Cells with or without treatments were washed with cold phosphate-buffered saline and harvested by scraping in radioimmunoprecipitation assay (RIPA) buffer containing protease inhibitor cocktail (Sigma-Aldrich). Total protein was extracted with RIPA buffer containing protease inhibitor for 30 min on ice. After centrifugation at 13,000 × g for 15 min at 4°C, protein concentrations were determined by Bio-Rad protein assay (Bio-Rad Laboratories, Inc.). A 40-µg quantity of total protein was subjected to 10% sodium dodecyl sulfate-polyacrylamide gel electrophoresis (SDS-PAGE) and then transferred onto a polyvinylidene (PVDF) membrane (Millipore, Bedford, MA, USA). After being blocked for 1 h with 5% non-fat milk in Tris-buffered saline and Tween 20 (TBS-T) at room temperature, the membranes were incubated with rabbit polyclonal anti-AQP5 (1:200; BA2200-2; Boster Biological Technology, Wuhan, China) or mouse monoclonal anti-GAPDH (1:5,000; TA-08; Zhongshan Golden Bridge Biotechnology Co., Ltd., Beijing, China) primary antibody at 4°C overnight. The membranes were then washed three times for 10 min each with TBS-T, and incubated with a 1:5,000 dilution of goat anti-rabbit (ZB-5301) or goat anti-mouse (ZB-5305) secondary antibody labeled with horseradish peroxidase (Zhongshan Golden Bridge Biotechnology Co., Ltd.) for 1 h at room temperature. Antibody binding was detected using an enhanced chemiluminescence (ECL; Millipore) detection system following the manufacturer's instructions.

Small interfering (si)RNA transfection

A lentiviral vector (LV) expressing AQP5-siRNA and equipped with green fluorescence protein (GFP) and puromycin acetyltransferase protein (PACP) was constructed by Shanghai GenePharma Co., Ltd. (Shanghai, China). The provided control siRNA was used as a negative control (mock). 3AO cells were transfected with 30 multiplicity of infection (MOI) of AQP5-siRNA in the presence of 6 ng/ml Polybrene (Sigma-Aldrich). The medium containing the siRNA was replaced with fresh medium after 24 h transfection. Green fluorescence was observed after 48 h incubation. Then, cells were screened in medium containing puromycin (3 µg/ml; Sigma-Aldrich) for 3 weeks. Following the selection of transfected 3AO cells, in order to test the effects of AQP5-siRNA, AQP5 expression was detected by RT-PCR and western blotting.

Statistical analysis

The data are expressed as mean ± standard deviation (SD). Values were analyzed by one-way analysis of variance (ANOVA) and Student's unpaired t-test. P<0.05 was considered to indicate a statistically significant result.

Results

Effects of hyperosmotic stress on the proliferation of ovarian cancer cells

3AO cells were incubated with various concentrations of D-sorbitol, representing different osmotic pressures, for various times, and the inhibition of cell proliferation was measured by MTT assay. Results showed that 3AO cell proliferation was reduced in a dose- and time-dependent manner in hypertonic culture medium. When 3AO cells were treated with 200 mM D-sorbitol for 24, 48 or 72 h, the inhibition rate of cell proliferation was 10.08, 20.52 and 31.63%, respectively (Fig. 1).

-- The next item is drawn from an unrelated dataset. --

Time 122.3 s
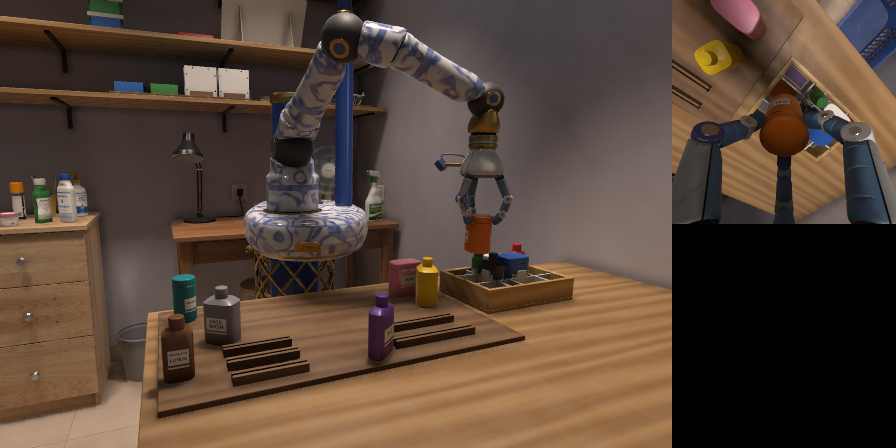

Effect of hyperosmotic stress on the mRNA expression of AQPs in ovarian cancer cells

AQP expression is affected by hyperosmotic stress in several cell types. To examine the AQP expression in response to extracellular hyperosmotic stress in ovarian cancer, the mRNA expression levels of various AQPs were measured by RT-qPCR in 3AO cells that were incubated with 50, 100, 200, 300 or 400 mM D-sorbitol (hypertonic medium) for 12, 24 or 48 h. It was found that AQP5 mRNA expression levels increased significantly when the cells were treated with hyperosmotic medium for 24 h. However, AQP5 mRNA expression peaked at the 200 mM concentration of D-sorbitol; at higher concentrations of D-sorbitol, the expression of AQP5 was reduced, yet it remained higher than that in control cultures (P<0.05; Fig. 2A). By contrast, the expression levels of AQP1, AQP3 and AQP9 mRNA were only slightly elevated by hypertonic sorbitol-containing medium (Fig. 2D–F).

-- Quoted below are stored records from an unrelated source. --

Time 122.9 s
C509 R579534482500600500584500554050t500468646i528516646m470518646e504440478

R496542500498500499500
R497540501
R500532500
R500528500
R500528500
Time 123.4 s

When cells were incubated with hypertonic medium for 48 h, the expression levels of AQP1, AQP3, AQP9 mRNA were still only slightly increased (Fig. 2G–I); however, AQP5 expression was increased continuously and markedly (P<0.05; Fig. 2B) as the osmotic pressure increased. To examine the time course of AQP5 expression, 3AO cells were treated with 200 mM D-sorbitol for 12, 24 and 48 h, followed by the analysis of AQP5 mRNA expression levels using RT-qPCR. The outcomes showed that AQP5 mRNA expression was increased in a time-dependent manner in hypertonic medium (P<0.05; Fig. 2C). Western blot analysis indicated that post-transcriptional AQP5 expression was induced in a similar manner to transcriptional level expression by hyperosmotic pressure (Fig. 2J).

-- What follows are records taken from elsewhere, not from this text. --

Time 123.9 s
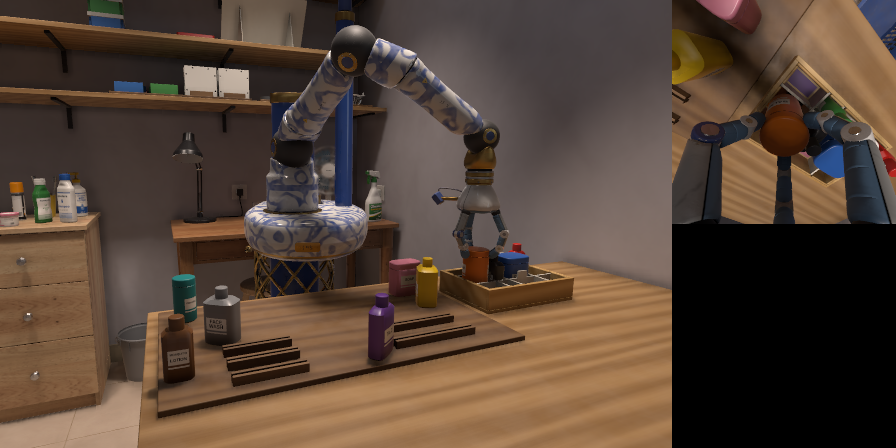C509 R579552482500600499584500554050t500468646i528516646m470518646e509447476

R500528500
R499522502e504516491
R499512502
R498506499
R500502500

Effects of AQP5 silencing on the response to hyperosmotic stress in 3AO cells

To determine the contribution of AQP5 to hyperosmotic stress, 3AO cells were transfected with LV-siRNA-AQP5 or LV-siRNA-mock siRNA constructs. Transfection efficiency was confirmed by RT-PCR and western blotting (Fig. 3A and B). MTT assays were performed on transfected cells incubated in D-sorbitol-containing medium for 24 h. The inhibition rate of cell proliferation was significantly increased in cells transfected with AQP5 siRNA compared with that in mock-transfected controls in response to hypertonic medium (Fig. 3C). The attenuated reactivity of ovarian cancer cells to hyperosmotic pressure increased incrementally with escalating osmotic concentrations in the cells transfected with AQP5 siRNA, which indicated that AQP5 expression facilitated protective mechanisms in response to hypertonic conditions.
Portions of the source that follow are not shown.